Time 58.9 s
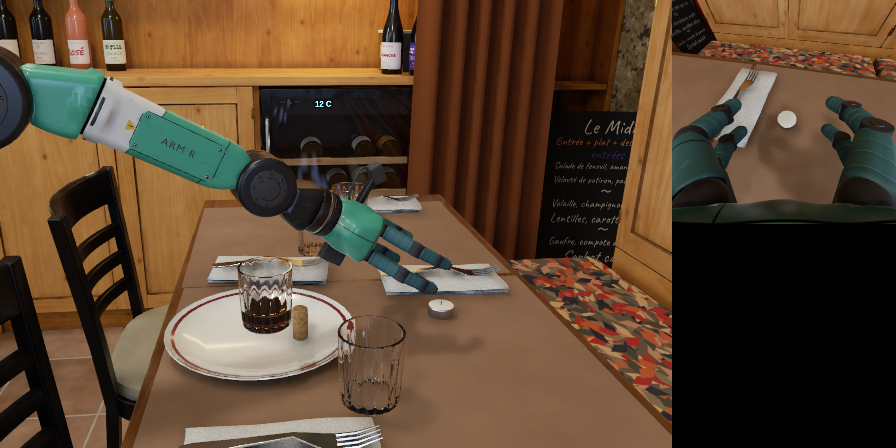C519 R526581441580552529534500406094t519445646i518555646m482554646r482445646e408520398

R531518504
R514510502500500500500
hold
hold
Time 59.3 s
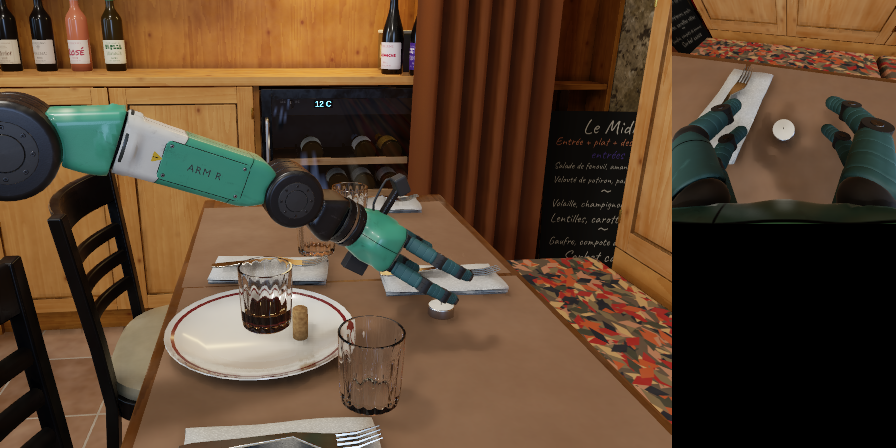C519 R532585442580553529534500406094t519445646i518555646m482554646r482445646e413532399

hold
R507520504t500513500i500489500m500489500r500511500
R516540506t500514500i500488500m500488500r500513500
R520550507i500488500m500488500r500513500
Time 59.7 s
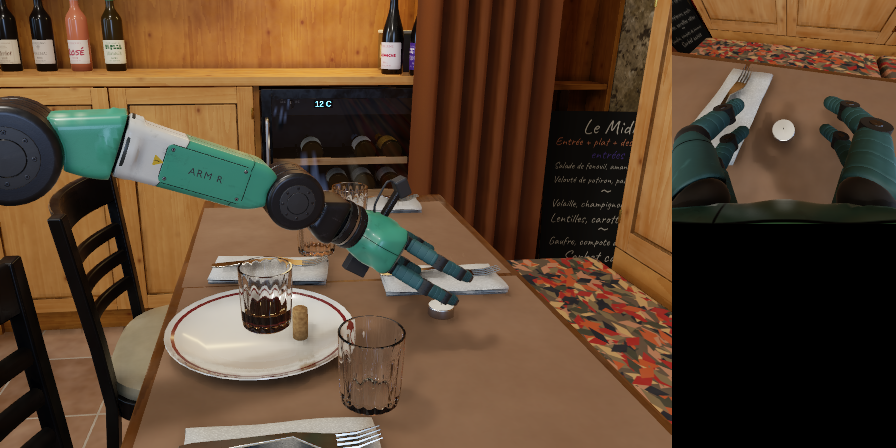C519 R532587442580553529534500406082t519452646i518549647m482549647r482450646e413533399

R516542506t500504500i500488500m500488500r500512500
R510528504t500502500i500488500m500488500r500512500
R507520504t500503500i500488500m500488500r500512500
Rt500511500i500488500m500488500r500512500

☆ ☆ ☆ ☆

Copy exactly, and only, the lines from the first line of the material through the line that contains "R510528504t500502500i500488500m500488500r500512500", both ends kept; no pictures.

Time 58.9 s
C519 R526581441580552529534500406094t519445646i518555646m482554646r482445646e408520398

R531518504
R514510502500500500500
hold
hold
Time 59.3 s
C519 R532585442580553529534500406094t519445646i518555646m482554646r482445646e413532399

hold
R507520504t500513500i500489500m500489500r500511500
R516540506t500514500i500488500m500488500r500513500
R520550507i500488500m500488500r500513500
Time 59.7 s
C519 R532587442580553529534500406082t519452646i518549647m482549647r482450646e413533399

R516542506t500504500i500488500m500488500r500512500
R510528504t500502500i500488500m500488500r500512500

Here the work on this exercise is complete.